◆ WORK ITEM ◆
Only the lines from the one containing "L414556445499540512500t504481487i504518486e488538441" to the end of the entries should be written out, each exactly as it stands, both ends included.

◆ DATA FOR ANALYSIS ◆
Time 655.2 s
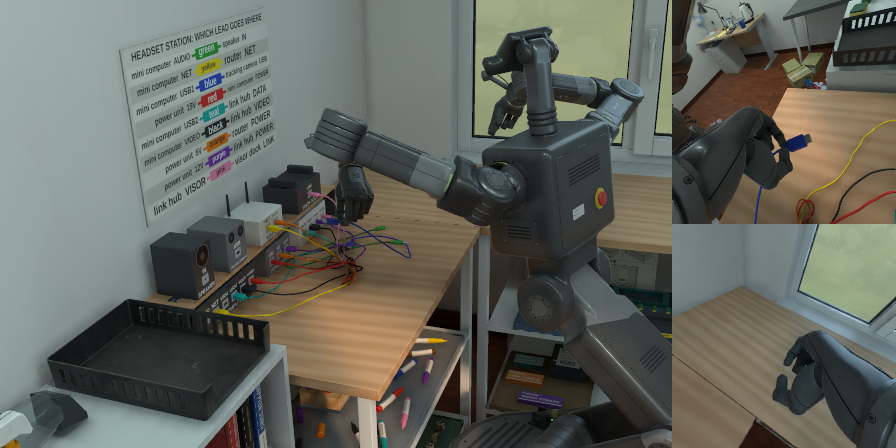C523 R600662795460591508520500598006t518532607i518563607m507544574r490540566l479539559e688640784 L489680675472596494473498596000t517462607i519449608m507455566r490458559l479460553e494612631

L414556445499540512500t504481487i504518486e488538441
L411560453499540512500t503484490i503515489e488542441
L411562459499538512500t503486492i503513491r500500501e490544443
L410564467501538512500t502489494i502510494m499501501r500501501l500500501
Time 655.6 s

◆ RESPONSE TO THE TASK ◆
L414556445499540512500t504481487i504518486e488538441
L411560453499540512500t503484490i503515489e488542441
L411562459499538512500t503486492i503513491r500500501e490544443
L410564467501538512500t502489494i502510494m499501501r500501501l500500501
Time 655.6 s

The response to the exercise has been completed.